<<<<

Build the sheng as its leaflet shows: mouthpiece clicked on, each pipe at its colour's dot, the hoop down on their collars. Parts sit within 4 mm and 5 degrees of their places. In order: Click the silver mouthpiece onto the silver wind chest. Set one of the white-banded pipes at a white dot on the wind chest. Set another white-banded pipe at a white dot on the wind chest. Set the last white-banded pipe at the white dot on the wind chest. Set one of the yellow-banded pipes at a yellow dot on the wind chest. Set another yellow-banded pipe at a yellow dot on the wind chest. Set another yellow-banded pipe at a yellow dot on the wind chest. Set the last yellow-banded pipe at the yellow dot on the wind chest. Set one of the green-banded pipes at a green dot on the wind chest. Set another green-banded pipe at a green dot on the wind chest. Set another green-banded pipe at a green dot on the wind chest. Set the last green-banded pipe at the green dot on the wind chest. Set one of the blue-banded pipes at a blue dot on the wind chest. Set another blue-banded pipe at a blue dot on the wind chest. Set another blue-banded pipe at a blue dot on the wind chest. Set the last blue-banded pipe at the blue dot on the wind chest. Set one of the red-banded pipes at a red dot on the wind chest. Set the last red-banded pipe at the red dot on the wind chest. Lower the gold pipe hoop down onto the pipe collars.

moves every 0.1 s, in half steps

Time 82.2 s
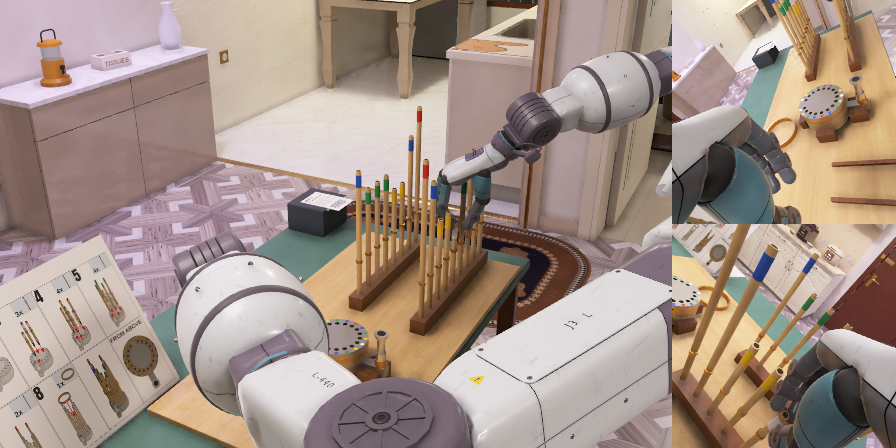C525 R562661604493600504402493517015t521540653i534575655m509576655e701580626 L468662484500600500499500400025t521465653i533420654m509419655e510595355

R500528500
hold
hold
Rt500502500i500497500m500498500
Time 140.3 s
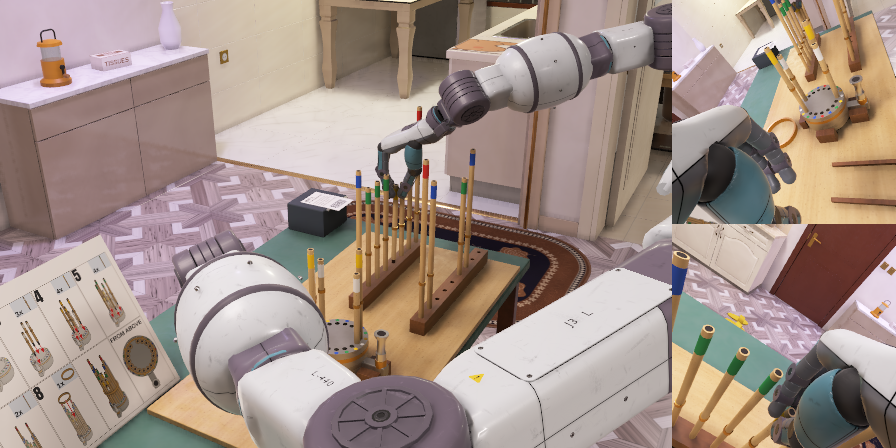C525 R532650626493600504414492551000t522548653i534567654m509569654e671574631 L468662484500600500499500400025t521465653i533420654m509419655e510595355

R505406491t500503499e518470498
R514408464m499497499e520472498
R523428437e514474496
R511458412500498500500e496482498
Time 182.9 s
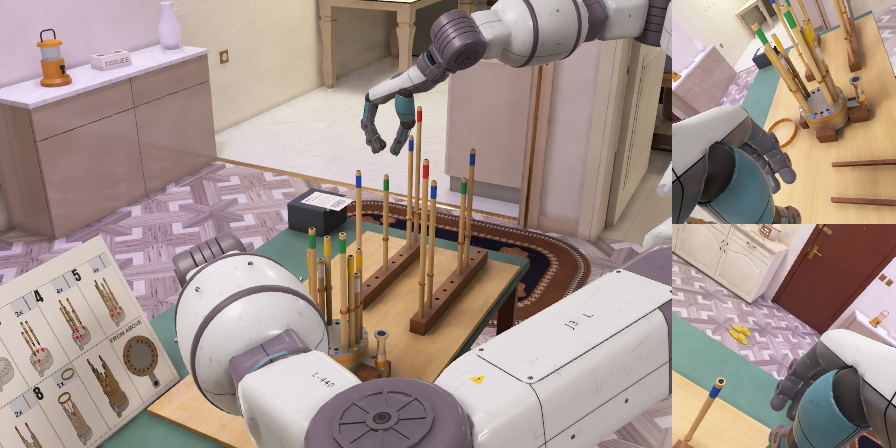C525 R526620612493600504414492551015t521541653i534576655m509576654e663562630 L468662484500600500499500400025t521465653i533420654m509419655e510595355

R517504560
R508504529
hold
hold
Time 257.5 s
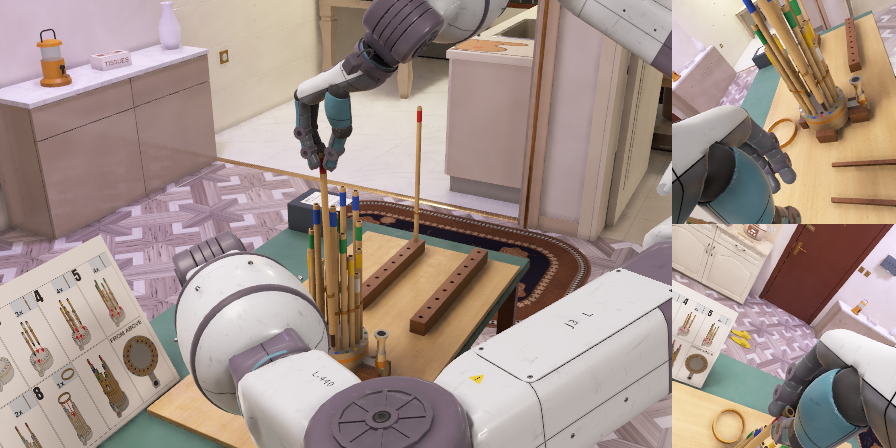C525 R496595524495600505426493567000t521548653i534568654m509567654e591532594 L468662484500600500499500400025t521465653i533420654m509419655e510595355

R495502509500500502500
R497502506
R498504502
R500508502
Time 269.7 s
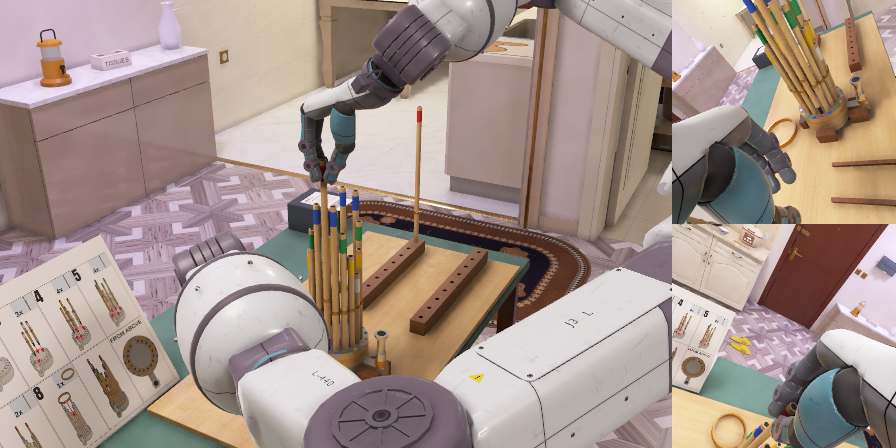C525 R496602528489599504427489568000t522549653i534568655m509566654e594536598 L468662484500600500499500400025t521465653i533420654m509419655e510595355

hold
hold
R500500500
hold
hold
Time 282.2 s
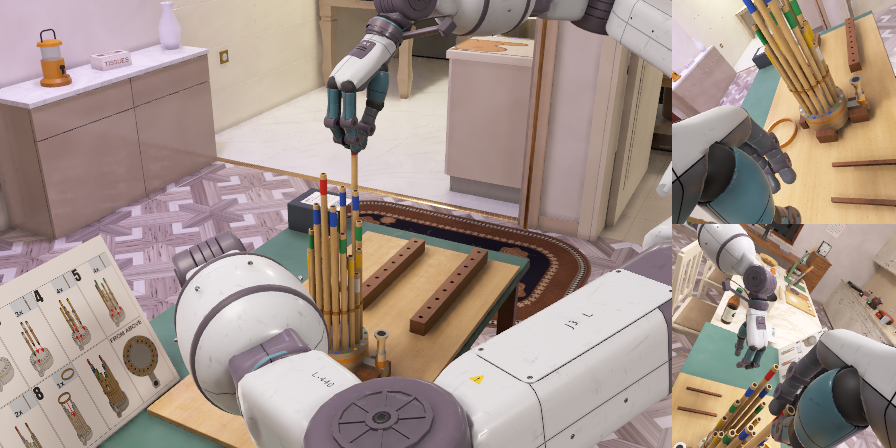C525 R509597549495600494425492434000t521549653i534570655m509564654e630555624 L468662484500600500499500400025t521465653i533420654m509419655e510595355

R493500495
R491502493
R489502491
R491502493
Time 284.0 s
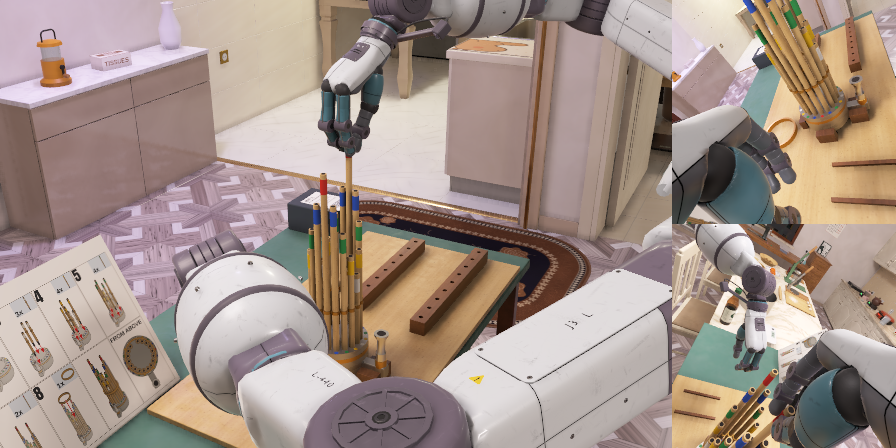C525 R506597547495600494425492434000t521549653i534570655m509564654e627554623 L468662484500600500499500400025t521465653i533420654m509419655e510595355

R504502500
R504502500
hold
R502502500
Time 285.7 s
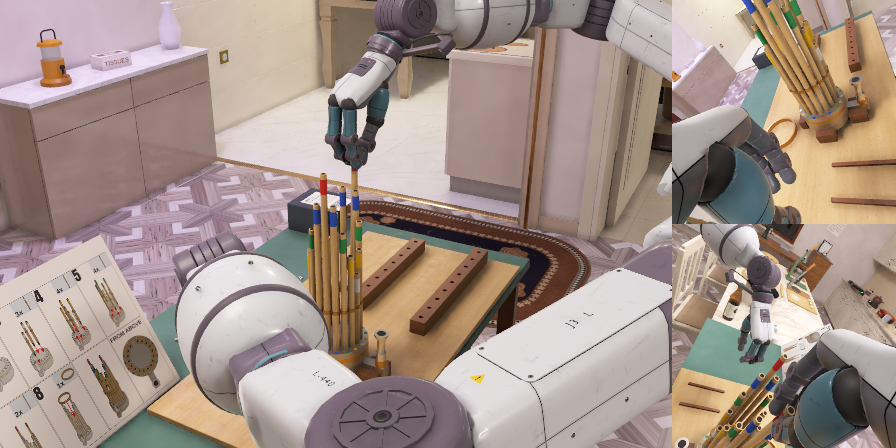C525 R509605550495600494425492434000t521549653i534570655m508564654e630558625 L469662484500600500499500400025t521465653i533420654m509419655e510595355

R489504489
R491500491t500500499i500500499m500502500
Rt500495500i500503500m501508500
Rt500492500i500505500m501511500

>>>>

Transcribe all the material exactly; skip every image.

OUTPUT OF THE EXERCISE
Build the sheng as its leaflet shows: mouthpiece clicked on, each pipe at its colour's dot, the hoop down on their collars. Parts sit within 4 mm and 5 degrees of their places. In order: Click the silver mouthpiece onto the silver wind chest. Set one of the white-banded pipes at a white dot on the wind chest. Set another white-banded pipe at a white dot on the wind chest. Set the last white-banded pipe at the white dot on the wind chest. Set one of the yellow-banded pipes at a yellow dot on the wind chest. Set another yellow-banded pipe at a yellow dot on the wind chest. Set another yellow-banded pipe at a yellow dot on the wind chest. Set the last yellow-banded pipe at the yellow dot on the wind chest. Set one of the green-banded pipes at a green dot on the wind chest. Set another green-banded pipe at a green dot on the wind chest. Set another green-banded pipe at a green dot on the wind chest. Set the last green-banded pipe at the green dot on the wind chest. Set one of the blue-banded pipes at a blue dot on the wind chest. Set another blue-banded pipe at a blue dot on the wind chest. Set another blue-banded pipe at a blue dot on the wind chest. Set the last blue-banded pipe at the blue dot on the wind chest. Set one of the red-banded pipes at a red dot on the wind chest. Set the last red-banded pipe at the red dot on the wind chest. Lower the gold pipe hoop down onto the pipe collars.

moves every 0.1 s, in half steps

Time 82.2 s
C525 R562661604493600504402493517015t521540653i534575655m509576655e701580626 L468662484500600500499500400025t521465653i533420654m509419655e510595355

R500528500
hold
hold
Rt500502500i500497500m500498500
Time 140.3 s
C525 R532650626493600504414492551000t522548653i534567654m509569654e671574631 L468662484500600500499500400025t521465653i533420654m509419655e510595355

R505406491t500503499e518470498
R514408464m499497499e520472498
R523428437e514474496
R511458412500498500500e496482498
Time 182.9 s
C525 R526620612493600504414492551015t521541653i534576655m509576654e663562630 L468662484500600500499500400025t521465653i533420654m509419655e510595355

R517504560
R508504529
hold
hold
Time 257.5 s
C525 R496595524495600505426493567000t521548653i534568654m509567654e591532594 L468662484500600500499500400025t521465653i533420654m509419655e510595355

R495502509500500502500
R497502506
R498504502
R500508502
Time 269.7 s
C525 R496602528489599504427489568000t522549653i534568655m509566654e594536598 L468662484500600500499500400025t521465653i533420654m509419655e510595355

hold
hold
R500500500
hold
hold
Time 282.2 s
C525 R509597549495600494425492434000t521549653i534570655m509564654e630555624 L468662484500600500499500400025t521465653i533420654m509419655e510595355

R493500495
R491502493
R489502491
R491502493
Time 284.0 s
C525 R506597547495600494425492434000t521549653i534570655m509564654e627554623 L468662484500600500499500400025t521465653i533420654m509419655e510595355

R504502500
R504502500
hold
R502502500
Time 285.7 s
C525 R509605550495600494425492434000t521549653i534570655m508564654e630558625 L469662484500600500499500400025t521465653i533420654m509419655e510595355

R489504489
R491500491t500500499i500500499m500502500
Rt500495500i500503500m501508500
Rt500492500i500505500m501511500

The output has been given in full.